OCTOBER 7, 2007
GENRE: PSYCHOLOGICAL
SOURCE: CABLE (TMC HD)
I saw Flowers in the Attic when I was like eight, and remembered only one thing. “Eat the cookie! EAT THE COOKIE MOTHER!” Why that stuck with me, I don’t know. Maybe because I also eat cookies. But that’s all I remembered, I didn’t even recall that Kristy Swanson played the girl who said that “classic” line.
Apparently the book had a great deal of incest between the older brother and sister, which was dropped from the film. But I think there’s still certainly enough left. The father gives Swanson (his daughter) a gift that sounds more like a proposal (saying “I only live to see you happy” or something as he hands her a ring), and the brother takes his time helping her wash her back. There’s also another bath scene where he’s talking to her, and yet she only feels compelled to cover herself when their grandmother walks in.
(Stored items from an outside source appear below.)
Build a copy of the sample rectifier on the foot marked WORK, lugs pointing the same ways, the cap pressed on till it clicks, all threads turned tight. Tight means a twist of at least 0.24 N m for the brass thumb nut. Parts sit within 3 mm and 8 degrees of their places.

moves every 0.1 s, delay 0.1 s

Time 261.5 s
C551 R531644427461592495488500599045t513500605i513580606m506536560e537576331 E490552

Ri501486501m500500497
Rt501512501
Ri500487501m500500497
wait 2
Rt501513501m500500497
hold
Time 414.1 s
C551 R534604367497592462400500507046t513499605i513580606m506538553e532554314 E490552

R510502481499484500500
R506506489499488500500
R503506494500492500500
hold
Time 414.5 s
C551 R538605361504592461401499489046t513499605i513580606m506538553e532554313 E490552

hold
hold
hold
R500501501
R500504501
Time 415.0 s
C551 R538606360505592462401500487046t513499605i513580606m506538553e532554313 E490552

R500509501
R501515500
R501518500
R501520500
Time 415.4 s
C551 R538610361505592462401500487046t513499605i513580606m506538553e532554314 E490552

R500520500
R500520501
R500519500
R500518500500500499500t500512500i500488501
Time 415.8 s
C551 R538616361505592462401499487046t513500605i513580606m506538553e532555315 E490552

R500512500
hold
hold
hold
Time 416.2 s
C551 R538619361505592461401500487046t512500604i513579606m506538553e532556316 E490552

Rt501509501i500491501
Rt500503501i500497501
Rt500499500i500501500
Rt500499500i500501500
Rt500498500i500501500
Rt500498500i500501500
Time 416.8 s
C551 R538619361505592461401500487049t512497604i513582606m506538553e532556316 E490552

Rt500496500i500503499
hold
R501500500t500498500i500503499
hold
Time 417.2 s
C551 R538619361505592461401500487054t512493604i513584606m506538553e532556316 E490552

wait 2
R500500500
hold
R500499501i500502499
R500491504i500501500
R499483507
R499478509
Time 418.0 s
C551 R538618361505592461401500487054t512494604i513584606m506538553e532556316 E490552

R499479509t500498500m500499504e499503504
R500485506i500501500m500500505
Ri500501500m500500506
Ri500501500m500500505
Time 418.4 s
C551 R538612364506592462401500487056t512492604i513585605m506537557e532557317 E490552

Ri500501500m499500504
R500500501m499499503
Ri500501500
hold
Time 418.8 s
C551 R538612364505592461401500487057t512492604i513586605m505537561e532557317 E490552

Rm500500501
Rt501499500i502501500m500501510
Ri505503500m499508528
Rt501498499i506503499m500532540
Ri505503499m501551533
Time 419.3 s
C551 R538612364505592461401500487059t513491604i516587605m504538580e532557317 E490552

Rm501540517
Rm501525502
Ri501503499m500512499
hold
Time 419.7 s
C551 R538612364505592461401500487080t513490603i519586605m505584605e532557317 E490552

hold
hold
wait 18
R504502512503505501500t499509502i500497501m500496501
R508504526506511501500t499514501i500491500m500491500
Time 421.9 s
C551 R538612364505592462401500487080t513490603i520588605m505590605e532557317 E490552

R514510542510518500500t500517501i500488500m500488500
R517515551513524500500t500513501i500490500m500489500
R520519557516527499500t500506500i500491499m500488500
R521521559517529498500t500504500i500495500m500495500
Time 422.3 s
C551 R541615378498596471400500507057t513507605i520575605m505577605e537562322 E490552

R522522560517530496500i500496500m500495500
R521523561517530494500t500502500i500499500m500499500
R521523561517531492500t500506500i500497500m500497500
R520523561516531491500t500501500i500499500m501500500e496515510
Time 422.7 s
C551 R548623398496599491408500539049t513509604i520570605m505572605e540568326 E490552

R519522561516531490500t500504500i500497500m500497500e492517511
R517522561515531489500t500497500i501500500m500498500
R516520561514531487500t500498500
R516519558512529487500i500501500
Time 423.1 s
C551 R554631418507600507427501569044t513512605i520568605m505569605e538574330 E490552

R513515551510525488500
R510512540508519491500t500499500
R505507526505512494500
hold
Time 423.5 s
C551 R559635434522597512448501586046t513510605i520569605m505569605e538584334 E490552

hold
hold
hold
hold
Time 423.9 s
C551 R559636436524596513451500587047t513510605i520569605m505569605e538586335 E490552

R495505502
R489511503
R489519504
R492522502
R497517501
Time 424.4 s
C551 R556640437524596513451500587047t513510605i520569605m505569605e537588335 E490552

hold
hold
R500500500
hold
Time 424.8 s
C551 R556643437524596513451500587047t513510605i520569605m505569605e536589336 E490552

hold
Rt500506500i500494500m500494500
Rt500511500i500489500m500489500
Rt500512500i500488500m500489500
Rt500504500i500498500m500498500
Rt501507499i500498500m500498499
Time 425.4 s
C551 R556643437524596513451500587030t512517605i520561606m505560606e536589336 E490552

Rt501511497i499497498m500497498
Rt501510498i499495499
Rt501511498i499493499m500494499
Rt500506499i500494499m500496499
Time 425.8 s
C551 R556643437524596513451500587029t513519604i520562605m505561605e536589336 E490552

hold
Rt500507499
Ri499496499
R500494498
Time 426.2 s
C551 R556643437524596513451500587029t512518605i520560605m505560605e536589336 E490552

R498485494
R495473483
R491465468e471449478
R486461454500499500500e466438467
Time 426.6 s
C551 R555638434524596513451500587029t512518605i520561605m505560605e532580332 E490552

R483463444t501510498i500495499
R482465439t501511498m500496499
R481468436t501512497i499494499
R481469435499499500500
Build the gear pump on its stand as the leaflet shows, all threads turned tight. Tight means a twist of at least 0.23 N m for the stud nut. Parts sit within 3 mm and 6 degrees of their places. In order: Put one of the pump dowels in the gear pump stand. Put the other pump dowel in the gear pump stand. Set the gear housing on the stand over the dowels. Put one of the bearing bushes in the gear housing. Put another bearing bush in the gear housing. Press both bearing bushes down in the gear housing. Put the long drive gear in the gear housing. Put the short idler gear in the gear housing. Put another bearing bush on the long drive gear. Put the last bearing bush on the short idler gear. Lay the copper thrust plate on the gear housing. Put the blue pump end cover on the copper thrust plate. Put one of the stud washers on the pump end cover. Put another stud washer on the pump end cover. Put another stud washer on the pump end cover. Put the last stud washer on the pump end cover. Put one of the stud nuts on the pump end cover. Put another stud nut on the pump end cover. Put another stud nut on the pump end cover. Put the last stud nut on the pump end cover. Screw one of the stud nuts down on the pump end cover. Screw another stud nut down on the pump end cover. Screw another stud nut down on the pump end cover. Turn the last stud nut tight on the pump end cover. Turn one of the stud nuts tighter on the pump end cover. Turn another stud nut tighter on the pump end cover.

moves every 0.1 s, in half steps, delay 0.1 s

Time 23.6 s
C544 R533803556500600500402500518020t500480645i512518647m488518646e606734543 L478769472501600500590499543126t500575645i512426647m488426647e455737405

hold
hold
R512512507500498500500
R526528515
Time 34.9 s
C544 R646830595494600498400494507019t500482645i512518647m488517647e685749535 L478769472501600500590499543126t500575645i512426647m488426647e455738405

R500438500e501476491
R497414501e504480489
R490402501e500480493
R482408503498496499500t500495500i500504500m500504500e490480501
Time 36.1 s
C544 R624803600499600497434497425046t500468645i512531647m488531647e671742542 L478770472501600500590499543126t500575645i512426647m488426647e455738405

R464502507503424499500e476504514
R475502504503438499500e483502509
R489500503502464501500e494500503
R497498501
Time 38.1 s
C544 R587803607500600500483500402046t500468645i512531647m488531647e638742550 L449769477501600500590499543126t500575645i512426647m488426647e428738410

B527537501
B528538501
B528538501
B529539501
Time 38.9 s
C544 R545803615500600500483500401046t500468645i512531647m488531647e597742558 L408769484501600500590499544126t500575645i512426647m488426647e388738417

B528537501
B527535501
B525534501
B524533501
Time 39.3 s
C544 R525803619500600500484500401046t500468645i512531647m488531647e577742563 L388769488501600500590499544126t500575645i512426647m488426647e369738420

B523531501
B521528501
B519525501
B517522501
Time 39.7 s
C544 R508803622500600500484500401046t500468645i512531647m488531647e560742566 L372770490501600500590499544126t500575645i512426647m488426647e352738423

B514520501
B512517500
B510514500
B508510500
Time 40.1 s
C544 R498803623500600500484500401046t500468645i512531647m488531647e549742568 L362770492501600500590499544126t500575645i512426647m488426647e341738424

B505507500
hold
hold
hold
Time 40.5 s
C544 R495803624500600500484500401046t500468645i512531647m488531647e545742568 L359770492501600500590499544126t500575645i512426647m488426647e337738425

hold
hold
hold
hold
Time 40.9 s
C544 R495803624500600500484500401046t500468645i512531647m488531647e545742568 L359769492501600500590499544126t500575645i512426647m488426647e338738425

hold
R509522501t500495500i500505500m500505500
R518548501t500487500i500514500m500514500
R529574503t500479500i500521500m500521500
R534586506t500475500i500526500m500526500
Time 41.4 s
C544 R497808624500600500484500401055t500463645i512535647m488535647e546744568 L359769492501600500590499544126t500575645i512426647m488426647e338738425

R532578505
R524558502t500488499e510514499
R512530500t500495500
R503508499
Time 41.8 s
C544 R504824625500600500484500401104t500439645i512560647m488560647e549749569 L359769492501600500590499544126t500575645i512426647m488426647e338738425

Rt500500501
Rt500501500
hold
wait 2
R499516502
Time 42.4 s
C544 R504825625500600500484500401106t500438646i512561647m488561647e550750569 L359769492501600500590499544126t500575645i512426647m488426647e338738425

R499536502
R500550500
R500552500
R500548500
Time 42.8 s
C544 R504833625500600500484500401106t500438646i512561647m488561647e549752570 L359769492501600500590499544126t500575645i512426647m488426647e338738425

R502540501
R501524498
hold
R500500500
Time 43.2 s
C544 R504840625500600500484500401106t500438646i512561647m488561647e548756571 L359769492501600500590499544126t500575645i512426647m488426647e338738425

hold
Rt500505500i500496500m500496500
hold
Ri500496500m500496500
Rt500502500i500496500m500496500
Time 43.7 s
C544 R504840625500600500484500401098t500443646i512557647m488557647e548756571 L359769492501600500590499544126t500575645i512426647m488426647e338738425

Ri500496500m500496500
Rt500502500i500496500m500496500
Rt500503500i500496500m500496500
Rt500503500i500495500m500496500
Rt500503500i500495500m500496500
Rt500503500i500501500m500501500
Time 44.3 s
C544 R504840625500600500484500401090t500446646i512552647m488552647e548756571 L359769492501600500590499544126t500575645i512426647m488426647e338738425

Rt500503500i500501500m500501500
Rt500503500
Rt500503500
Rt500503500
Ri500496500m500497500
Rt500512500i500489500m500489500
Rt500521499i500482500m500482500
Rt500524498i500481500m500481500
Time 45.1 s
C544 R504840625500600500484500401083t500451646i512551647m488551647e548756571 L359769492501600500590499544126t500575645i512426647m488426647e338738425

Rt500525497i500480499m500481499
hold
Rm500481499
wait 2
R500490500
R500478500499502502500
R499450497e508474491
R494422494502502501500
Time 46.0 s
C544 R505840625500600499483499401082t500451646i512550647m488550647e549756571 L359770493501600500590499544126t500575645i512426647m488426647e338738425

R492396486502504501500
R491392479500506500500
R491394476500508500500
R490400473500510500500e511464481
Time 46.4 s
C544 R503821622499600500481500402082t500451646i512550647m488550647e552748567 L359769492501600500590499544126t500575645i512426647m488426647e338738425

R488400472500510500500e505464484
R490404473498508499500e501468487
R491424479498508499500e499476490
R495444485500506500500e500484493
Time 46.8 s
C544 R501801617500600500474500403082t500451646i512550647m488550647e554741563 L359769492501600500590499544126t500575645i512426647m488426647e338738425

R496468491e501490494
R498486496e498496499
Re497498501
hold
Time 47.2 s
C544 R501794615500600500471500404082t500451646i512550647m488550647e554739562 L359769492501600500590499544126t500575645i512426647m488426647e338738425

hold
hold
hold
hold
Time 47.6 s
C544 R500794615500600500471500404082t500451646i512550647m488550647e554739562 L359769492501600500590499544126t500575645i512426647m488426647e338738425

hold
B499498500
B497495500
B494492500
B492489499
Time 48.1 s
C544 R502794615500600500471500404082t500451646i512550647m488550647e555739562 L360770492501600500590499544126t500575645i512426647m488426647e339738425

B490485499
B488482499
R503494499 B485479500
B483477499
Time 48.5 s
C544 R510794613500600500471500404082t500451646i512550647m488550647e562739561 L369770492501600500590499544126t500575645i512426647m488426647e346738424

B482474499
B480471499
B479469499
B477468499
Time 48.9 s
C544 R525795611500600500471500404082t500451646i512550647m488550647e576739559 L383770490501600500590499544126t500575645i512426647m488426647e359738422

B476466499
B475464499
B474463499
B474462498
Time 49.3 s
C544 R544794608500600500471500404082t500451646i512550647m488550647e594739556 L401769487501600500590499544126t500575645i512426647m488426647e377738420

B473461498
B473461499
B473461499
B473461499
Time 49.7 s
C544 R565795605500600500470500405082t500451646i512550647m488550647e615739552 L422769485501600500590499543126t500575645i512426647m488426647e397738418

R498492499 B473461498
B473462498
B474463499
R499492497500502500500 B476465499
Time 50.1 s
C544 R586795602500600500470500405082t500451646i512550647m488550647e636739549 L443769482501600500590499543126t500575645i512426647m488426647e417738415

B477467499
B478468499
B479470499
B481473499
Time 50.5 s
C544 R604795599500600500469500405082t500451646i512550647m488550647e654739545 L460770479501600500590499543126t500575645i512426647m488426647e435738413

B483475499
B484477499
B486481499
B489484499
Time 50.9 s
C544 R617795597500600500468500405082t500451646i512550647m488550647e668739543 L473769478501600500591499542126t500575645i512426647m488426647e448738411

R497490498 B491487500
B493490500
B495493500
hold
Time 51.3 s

And we find out early on that their father was actually their mother’s uncle. Hey-o!!!
The score by Christopher Young is pretty good, but wildly inappropriate a lot of the time. There’s a scene where they are trying to climb a rope down the side of the house to escape, yet the music has more of a “Montage of writing love letters to an overseas lover” feel to it. Young of course did Hellraiser, and is the subject of a hilarious story about Danny Elfman and Sam Raimi falling out during the post production of Spider-Man 2. Google it sometime, you won’t be disappointed. It involves pod people.
I’d like to point out the complete idiocy of the brother character in this film. His little brother is so weak that he needs to cut open his vein and feed the little sod some of his blood (yep, incest AND vampirism!), yet when he finds a way to escape the room they are locked in for whatever (however long they’re in there for is never made clear – it could be years but the director keeps putting a desk calendar in frame that’s always on May 27th), he spends all his time looking at clothes and bedrooms instead of going to the goddamn kitchen and securing a sandwich or two. Fucktard.
I can’t tell if this movie is pro-religion or not either. One would certainly suspect that the writer believes that being devoted to the teachings of the bible leads you to be a total bitch like Louise Fletcher (did this broad EVER play a sympathetic person?), but the kids also find hope in some Bible passages. Where is the line drawn?
...I’m probably putting too much thought into a Kristy Swanson movie.
What say you?
I loved this movie as a kid. When I was like eleven, I loved this movie and Sleepers, with Kevin Bacon.
ReplyDelete... I was sort of a messed up kid.
Eat it, Mother! Is definitely in my top ten best movie quotes ever.
Way late to the party, as usual.
ReplyDeleteThis movie is a barebones attempt at cashing in on a bestseller novel. So much in this movie is unexplained (why couldn't he go down to the kitchen? because they were locked in. later on in the book he fashions a key and DOES go out).
And also (SPOILER FOR THE BOOK SERIES) it turns out the mother and father were actually half-siblings.
I can't ever defend this movie, but I can defend the book and what it should have been as a movie.